Let’s revisit our simple light-switch example DFA from part 1 of this series through the state transition diagram we created.

As S1 is our accepting state, we can see straight away that the string of “a” is part of the language this DFA represents as it would transition and terminate in the accepting state. From this, we also know “aa” would not be part of the language as we’d find ourselves in S0, a non-accepting state, once we complete the transitions.

To generalise this, for an automaton A that represents language L with alphabet Σ, we would define the language formally using the following notation

$L(A) \subseteq \Sigma^*$

Σ* in this example is the ‘Kleene operator’ applied to our alphabet which represents the set of all words of finite length consisting of symbols within Σ but also including the ‘empty symbol’ denoted as ε, the Greek letter epsilon. For our light-switch example the set of produced when we apply the Kleene operator to our alphabet would be {“ε”, “a”, “aa”, “aaa”, “aaaa”, “aaaaa” … } and so on ad infinitum. The definition simply states that the language the DFA represents is equal to this infinite set or is (more likely) some subset of it.

So what does it take to confirm whether a word is contained in the language the DFA represents?

This is where ‘delta hat’, the extended transition function, makes an appearance.

Our friend Delta Hat

Casting our minds back to part one of this series, we defined δ as the state transition function for a DFA that, given a state and a character, would provide the resulting state after that transition.

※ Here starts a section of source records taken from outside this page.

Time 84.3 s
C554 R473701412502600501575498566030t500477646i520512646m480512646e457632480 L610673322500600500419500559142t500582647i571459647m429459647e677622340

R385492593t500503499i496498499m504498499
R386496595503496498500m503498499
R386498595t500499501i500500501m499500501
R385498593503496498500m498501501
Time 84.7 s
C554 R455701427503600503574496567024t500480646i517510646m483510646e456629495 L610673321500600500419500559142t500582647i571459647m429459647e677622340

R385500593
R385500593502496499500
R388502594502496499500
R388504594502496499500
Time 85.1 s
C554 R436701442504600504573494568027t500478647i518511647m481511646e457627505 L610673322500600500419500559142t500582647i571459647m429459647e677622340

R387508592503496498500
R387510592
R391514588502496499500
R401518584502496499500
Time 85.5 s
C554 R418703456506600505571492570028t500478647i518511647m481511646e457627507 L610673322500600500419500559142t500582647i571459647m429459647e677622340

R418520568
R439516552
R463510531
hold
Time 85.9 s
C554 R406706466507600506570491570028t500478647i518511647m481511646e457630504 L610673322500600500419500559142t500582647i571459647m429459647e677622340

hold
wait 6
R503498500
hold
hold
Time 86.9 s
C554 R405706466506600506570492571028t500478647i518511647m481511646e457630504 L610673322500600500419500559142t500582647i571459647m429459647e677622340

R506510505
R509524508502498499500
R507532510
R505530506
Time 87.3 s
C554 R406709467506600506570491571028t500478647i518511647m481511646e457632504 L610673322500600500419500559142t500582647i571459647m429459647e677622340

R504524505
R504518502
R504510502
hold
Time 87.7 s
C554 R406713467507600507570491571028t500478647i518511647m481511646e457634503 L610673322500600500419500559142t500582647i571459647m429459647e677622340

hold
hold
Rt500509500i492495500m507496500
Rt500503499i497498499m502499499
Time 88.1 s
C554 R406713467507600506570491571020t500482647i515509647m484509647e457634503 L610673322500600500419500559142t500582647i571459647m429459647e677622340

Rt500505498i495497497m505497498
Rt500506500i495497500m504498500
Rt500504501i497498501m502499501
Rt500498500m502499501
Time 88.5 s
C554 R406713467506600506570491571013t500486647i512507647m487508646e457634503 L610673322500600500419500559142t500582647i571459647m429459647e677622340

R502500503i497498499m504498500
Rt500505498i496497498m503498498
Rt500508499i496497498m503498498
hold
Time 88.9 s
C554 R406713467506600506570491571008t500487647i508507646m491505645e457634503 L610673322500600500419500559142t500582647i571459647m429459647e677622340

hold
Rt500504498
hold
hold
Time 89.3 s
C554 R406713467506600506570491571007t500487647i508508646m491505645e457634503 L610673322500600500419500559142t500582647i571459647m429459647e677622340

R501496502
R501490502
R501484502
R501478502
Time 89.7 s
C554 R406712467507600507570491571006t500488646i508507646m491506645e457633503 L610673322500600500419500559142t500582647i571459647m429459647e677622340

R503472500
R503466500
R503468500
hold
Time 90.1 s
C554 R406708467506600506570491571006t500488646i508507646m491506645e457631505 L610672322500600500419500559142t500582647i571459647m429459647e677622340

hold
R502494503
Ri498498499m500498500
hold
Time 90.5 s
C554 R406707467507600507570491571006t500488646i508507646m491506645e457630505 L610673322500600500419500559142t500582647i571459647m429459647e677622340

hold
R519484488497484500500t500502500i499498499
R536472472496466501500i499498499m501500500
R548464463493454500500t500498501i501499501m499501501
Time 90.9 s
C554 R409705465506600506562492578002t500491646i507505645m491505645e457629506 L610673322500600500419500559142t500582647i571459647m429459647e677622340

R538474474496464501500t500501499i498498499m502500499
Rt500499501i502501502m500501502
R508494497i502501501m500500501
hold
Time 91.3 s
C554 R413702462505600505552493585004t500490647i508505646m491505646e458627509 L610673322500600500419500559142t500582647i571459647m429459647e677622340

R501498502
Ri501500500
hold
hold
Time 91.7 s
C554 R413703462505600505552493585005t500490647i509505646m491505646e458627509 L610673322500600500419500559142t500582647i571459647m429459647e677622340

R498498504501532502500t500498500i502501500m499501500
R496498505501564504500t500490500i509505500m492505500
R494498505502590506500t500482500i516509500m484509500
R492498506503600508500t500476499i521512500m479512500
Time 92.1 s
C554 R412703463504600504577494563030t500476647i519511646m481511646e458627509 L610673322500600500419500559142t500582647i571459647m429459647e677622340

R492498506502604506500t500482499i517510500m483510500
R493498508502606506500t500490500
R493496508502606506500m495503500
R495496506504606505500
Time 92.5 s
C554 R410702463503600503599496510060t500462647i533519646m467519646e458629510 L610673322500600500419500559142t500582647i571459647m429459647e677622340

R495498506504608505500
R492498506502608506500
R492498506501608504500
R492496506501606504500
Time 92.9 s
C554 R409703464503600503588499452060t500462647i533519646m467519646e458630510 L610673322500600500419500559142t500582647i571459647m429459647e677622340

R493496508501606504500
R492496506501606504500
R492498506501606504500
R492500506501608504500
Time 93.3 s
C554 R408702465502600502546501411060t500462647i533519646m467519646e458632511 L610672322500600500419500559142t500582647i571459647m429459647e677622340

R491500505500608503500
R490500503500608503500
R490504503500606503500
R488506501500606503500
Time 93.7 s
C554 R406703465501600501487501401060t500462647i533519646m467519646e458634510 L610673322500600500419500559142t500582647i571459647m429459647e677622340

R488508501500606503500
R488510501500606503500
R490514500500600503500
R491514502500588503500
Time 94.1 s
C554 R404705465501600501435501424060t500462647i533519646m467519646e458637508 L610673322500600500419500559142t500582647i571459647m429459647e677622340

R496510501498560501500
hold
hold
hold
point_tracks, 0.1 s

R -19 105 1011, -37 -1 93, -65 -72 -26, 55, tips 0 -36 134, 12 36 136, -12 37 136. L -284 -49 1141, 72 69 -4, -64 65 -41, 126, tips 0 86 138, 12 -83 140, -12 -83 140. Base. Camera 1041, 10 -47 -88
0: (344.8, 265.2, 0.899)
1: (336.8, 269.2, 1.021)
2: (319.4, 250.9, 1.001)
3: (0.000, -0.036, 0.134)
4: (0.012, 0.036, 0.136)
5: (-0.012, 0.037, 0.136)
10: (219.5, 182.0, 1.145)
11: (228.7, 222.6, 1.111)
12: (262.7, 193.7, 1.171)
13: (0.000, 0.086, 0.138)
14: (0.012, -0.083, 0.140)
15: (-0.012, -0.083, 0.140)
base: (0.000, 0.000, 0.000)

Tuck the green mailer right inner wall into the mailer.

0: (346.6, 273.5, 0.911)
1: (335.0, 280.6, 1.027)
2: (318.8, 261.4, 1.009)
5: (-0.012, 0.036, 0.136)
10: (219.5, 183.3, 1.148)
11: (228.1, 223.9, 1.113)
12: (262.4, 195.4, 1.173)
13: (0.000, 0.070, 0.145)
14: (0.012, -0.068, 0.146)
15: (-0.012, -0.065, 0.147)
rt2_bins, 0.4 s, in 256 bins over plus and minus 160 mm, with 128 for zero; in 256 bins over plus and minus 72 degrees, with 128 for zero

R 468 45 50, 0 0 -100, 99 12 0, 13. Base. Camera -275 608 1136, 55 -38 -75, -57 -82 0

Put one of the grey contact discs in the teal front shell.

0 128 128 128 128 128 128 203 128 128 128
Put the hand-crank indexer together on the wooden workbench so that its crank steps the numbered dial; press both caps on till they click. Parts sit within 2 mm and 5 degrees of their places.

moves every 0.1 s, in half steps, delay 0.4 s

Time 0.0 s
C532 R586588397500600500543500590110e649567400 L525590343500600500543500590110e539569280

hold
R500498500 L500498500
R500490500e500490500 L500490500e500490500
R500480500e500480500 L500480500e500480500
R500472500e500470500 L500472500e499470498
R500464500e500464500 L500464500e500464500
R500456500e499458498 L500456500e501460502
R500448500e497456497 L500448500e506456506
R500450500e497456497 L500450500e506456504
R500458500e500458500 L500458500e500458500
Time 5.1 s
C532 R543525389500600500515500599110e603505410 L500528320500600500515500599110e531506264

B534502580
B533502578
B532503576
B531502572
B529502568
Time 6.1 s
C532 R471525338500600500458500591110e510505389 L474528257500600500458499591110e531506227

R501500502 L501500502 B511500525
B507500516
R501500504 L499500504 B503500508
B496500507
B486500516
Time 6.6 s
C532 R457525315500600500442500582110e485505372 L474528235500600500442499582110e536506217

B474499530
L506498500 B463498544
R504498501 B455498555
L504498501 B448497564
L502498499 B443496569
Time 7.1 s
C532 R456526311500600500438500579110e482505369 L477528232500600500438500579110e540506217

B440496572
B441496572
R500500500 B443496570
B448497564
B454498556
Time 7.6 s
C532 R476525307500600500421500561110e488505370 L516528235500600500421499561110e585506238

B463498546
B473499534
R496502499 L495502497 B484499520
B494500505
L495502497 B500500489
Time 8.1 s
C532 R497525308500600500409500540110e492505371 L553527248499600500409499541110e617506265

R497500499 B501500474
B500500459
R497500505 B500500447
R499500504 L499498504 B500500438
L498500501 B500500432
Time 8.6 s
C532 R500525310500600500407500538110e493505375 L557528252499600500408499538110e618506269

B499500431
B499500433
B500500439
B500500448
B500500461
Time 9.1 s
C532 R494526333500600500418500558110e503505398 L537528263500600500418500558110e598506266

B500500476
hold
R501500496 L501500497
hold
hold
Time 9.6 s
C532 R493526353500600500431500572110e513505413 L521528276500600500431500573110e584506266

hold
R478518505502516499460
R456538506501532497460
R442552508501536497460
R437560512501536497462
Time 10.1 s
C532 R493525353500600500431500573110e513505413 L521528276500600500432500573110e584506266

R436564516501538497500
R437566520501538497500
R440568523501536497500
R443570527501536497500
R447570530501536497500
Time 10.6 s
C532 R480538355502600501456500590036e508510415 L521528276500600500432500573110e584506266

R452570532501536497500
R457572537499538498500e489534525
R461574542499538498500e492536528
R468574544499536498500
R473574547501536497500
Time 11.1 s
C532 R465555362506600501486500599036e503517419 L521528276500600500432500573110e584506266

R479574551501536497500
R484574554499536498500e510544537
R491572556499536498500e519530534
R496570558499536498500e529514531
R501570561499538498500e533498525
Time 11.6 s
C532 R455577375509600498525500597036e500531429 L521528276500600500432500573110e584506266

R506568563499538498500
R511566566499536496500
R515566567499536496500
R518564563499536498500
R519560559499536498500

The extended transition function works in a similar fashion but is used to determine if strings are part of the DFA’s language. This is achieved by taking an initial state Q in addition to the string contained within Σ* and producing the output state Q after processing the entire word.

From that, we would define delta hat, the extended transition function, as follows.

$\hat{\delta} \in Q \times \Sigma^* \rightarrow Q$

But how do we use it? The answer is provided after defining it inductively as follows using some fancy, but ultimately primitive recursion 🤓

$\;\;\;\;\;\hat{\delta}(s, \epsilon) = s \newline \hat{\delta}(s, xw) = \hat{\delta}(\delta(s, x), w)$

If you think that looks slightly like alphabet soup, I do not blame you. To understand what this is, let’s break down what is going on here. The first line states that when we apply delta hat to a state s and the empty string ε we return the exact same state we used as an input. Simple enough.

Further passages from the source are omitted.